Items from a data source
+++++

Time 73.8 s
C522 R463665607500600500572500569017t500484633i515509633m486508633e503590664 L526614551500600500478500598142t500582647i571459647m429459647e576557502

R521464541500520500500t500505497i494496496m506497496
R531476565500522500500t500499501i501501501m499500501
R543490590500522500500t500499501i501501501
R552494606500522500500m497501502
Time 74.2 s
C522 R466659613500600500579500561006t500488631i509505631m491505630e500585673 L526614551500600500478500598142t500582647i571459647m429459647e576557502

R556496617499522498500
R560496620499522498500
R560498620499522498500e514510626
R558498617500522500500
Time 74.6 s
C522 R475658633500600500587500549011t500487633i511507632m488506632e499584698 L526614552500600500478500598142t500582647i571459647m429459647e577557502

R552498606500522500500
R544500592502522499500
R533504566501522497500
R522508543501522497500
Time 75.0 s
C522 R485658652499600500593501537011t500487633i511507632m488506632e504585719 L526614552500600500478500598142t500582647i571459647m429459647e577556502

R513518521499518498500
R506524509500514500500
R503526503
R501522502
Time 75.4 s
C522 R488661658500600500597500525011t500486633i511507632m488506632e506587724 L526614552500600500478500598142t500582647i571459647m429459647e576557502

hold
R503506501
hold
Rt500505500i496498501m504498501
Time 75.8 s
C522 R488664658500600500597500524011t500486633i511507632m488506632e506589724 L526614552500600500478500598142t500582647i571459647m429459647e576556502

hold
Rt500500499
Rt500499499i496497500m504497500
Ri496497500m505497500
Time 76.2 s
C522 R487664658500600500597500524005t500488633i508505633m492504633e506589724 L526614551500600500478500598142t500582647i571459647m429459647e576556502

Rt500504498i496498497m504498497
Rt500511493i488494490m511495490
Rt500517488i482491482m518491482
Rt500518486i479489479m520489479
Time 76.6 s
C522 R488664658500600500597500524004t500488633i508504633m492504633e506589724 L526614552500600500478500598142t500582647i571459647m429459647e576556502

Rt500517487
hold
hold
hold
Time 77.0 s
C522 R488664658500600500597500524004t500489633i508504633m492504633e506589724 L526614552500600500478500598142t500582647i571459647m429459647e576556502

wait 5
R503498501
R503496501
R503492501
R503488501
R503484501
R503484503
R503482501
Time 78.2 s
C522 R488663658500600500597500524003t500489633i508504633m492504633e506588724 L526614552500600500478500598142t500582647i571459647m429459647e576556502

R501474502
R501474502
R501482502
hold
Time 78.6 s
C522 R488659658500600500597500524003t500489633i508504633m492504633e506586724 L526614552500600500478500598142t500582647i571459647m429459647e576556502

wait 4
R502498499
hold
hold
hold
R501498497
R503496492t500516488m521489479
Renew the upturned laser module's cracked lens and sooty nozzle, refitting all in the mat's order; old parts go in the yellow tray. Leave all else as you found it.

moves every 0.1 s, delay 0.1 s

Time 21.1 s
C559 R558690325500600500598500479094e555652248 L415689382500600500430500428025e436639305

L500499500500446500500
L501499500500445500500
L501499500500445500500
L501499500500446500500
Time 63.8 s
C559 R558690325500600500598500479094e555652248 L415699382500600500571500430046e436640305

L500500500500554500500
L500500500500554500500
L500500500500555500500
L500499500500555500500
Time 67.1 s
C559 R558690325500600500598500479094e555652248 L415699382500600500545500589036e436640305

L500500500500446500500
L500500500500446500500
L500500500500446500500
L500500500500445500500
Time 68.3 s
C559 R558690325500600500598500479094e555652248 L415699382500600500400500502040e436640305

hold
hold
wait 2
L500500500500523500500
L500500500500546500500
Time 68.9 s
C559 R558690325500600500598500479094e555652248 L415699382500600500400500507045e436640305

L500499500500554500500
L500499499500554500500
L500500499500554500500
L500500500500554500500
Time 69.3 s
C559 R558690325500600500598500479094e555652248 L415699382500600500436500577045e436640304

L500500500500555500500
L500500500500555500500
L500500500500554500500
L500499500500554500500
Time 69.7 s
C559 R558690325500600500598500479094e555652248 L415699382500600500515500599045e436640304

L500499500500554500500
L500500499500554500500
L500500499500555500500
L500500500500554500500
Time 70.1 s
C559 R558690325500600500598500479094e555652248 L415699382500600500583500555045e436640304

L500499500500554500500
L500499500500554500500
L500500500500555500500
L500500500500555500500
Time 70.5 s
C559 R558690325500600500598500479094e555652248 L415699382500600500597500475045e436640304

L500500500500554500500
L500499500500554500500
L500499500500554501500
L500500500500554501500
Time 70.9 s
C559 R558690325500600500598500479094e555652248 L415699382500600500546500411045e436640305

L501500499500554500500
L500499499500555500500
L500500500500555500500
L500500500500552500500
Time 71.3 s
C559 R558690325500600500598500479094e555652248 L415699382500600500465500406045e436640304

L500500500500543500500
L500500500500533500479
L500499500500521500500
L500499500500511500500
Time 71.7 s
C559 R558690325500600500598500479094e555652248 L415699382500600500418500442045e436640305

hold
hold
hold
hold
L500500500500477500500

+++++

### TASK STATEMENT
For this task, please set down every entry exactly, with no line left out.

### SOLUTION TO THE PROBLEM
Time 73.8 s
C522 R463665607500600500572500569017t500484633i515509633m486508633e503590664 L526614551500600500478500598142t500582647i571459647m429459647e576557502

R521464541500520500500t500505497i494496496m506497496
R531476565500522500500t500499501i501501501m499500501
R543490590500522500500t500499501i501501501
R552494606500522500500m497501502
Time 74.2 s
C522 R466659613500600500579500561006t500488631i509505631m491505630e500585673 L526614551500600500478500598142t500582647i571459647m429459647e576557502

R556496617499522498500
R560496620499522498500
R560498620499522498500e514510626
R558498617500522500500
Time 74.6 s
C522 R475658633500600500587500549011t500487633i511507632m488506632e499584698 L526614552500600500478500598142t500582647i571459647m429459647e577557502

R552498606500522500500
R544500592502522499500
R533504566501522497500
R522508543501522497500
Time 75.0 s
C522 R485658652499600500593501537011t500487633i511507632m488506632e504585719 L526614552500600500478500598142t500582647i571459647m429459647e577556502

R513518521499518498500
R506524509500514500500
R503526503
R501522502
Time 75.4 s
C522 R488661658500600500597500525011t500486633i511507632m488506632e506587724 L526614552500600500478500598142t500582647i571459647m429459647e576557502

hold
R503506501
hold
Rt500505500i496498501m504498501
Time 75.8 s
C522 R488664658500600500597500524011t500486633i511507632m488506632e506589724 L526614552500600500478500598142t500582647i571459647m429459647e576556502

hold
Rt500500499
Rt500499499i496497500m504497500
Ri496497500m505497500
Time 76.2 s
C522 R487664658500600500597500524005t500488633i508505633m492504633e506589724 L526614551500600500478500598142t500582647i571459647m429459647e576556502

Rt500504498i496498497m504498497
Rt500511493i488494490m511495490
Rt500517488i482491482m518491482
Rt500518486i479489479m520489479
Time 76.6 s
C522 R488664658500600500597500524004t500488633i508504633m492504633e506589724 L526614552500600500478500598142t500582647i571459647m429459647e576556502

Rt500517487
hold
hold
hold
Time 77.0 s
C522 R488664658500600500597500524004t500489633i508504633m492504633e506589724 L526614552500600500478500598142t500582647i571459647m429459647e576556502

wait 5
R503498501
R503496501
R503492501
R503488501
R503484501
R503484503
R503482501
Time 78.2 s
C522 R488663658500600500597500524003t500489633i508504633m492504633e506588724 L526614552500600500478500598142t500582647i571459647m429459647e576556502

R501474502
R501474502
R501482502
hold
Time 78.6 s
C522 R488659658500600500597500524003t500489633i508504633m492504633e506586724 L526614552500600500478500598142t500582647i571459647m429459647e576556502

wait 4
R502498499
hold
hold
hold
R501498497
R503496492t500516488m521489479
Renew the upturned laser module's cracked lens and sooty nozzle, refitting all in the mat's order; old parts go in the yellow tray. Leave all else as you found it.

moves every 0.1 s, delay 0.1 s

Time 21.1 s
C559 R558690325500600500598500479094e555652248 L415689382500600500430500428025e436639305

L500499500500446500500
L501499500500445500500
L501499500500445500500
L501499500500446500500
Time 63.8 s
C559 R558690325500600500598500479094e555652248 L415699382500600500571500430046e436640305

L500500500500554500500
L500500500500554500500
L500500500500555500500
L500499500500555500500
Time 67.1 s
C559 R558690325500600500598500479094e555652248 L415699382500600500545500589036e436640305

L500500500500446500500
L500500500500446500500
L500500500500446500500
L500500500500445500500
Time 68.3 s
C559 R558690325500600500598500479094e555652248 L415699382500600500400500502040e436640305

hold
hold
wait 2
L500500500500523500500
L500500500500546500500
Time 68.9 s
C559 R558690325500600500598500479094e555652248 L415699382500600500400500507045e436640305

L500499500500554500500
L500499499500554500500
L500500499500554500500
L500500500500554500500
Time 69.3 s
C559 R558690325500600500598500479094e555652248 L415699382500600500436500577045e436640304

L500500500500555500500
L500500500500555500500
L500500500500554500500
L500499500500554500500
Time 69.7 s
C559 R558690325500600500598500479094e555652248 L415699382500600500515500599045e436640304

L500499500500554500500
L500500499500554500500
L500500499500555500500
L500500500500554500500
Time 70.1 s
C559 R558690325500600500598500479094e555652248 L415699382500600500583500555045e436640304

L500499500500554500500
L500499500500554500500
L500500500500555500500
L500500500500555500500
Time 70.5 s
C559 R558690325500600500598500479094e555652248 L415699382500600500597500475045e436640304

L500500500500554500500
L500499500500554500500
L500499500500554501500
L500500500500554501500
Time 70.9 s
C559 R558690325500600500598500479094e555652248 L415699382500600500546500411045e436640305

L501500499500554500500
L500499499500555500500
L500500500500555500500
L500500500500552500500
Time 71.3 s
C559 R558690325500600500598500479094e555652248 L415699382500600500465500406045e436640304

L500500500500543500500
L500500500500533500479
L500499500500521500500
L500499500500511500500
Time 71.7 s
C559 R558690325500600500598500479094e555652248 L415699382500600500418500442045e436640305

hold
hold
hold
hold
L500500500500477500500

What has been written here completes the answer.